Haïti peut-elle se dégager de l’emprise de l’extrême-droite qui vient de prendre le pouvoir avec la victoire de Sweet Micky, pouvoir qu’elle avait perdu en 1994 quand Aristide était revenu avec les Marines. Difficile à dire. La société civile a encore la tête sous l’eau. Les classes moyennes commencent peut-être à peine à émerger. Il leur faudra du temps pour s’en remettre après la dévastation du 12 janvier 2010. La réapparition prochaine de l’armée d’Haïti ne favorisera pas les choses. Etant donné son passé, cette armée ne tardera pas à rétablir la violence et la brutalité dans la vie de tous les jours.

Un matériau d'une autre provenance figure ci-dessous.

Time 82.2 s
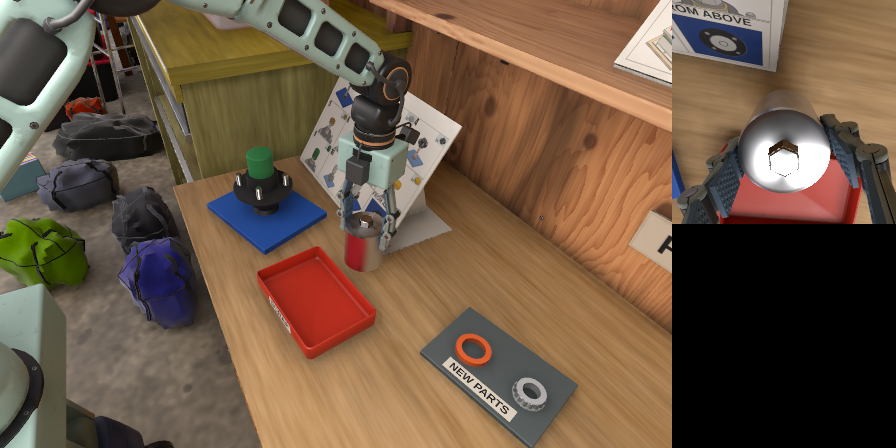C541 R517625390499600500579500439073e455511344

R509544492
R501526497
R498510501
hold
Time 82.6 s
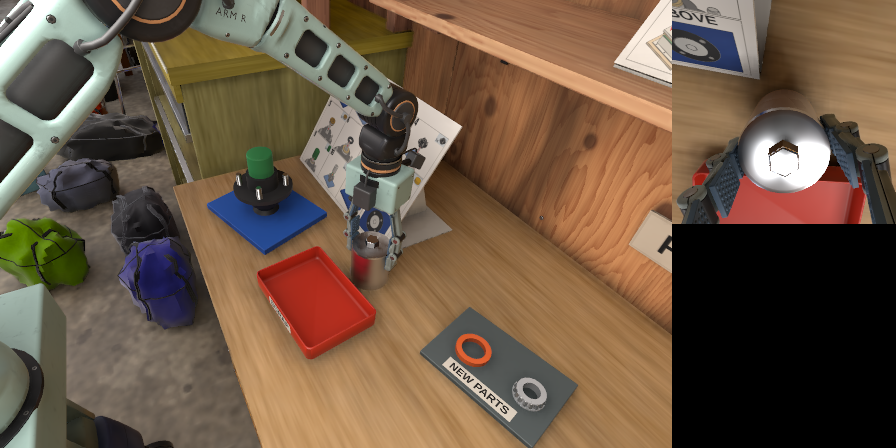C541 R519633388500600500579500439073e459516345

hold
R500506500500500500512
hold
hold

Il est même possible de voir réapparaitre une force de répression civile, genre tonton makout, chimè, atache, etc. Il va falloir que les progressistes haïtiens consentissent à faire un travail de longue haleine pour gagner la confiance des masses populaires et paysannes. L’éducation va constituer la base de tout développement positif. Au cœur de cette éducation, la question de la langue sera centrale. Les masses devront travailler avec les progressistes et poser ensemble les problèmes, les enjeux et l’avenir du pays. La langue créole sera évidemment la langue de travail à l’école. Le français viendra plus tard puisque la Constitution proclame que le créole et le français sont les deux langues officielles de la république. Il ne sert à rien de vilipender la langue française comme cela est courant chez beaucoup de mes compatriotes. Ce n’est pas la langue française qui est responsable de nos malheurs et il est temps que nous cessions de répéter de telles inepties. Il est évident d’autre part que le créole ne constitue aucunement un frein à notre développement économique et social.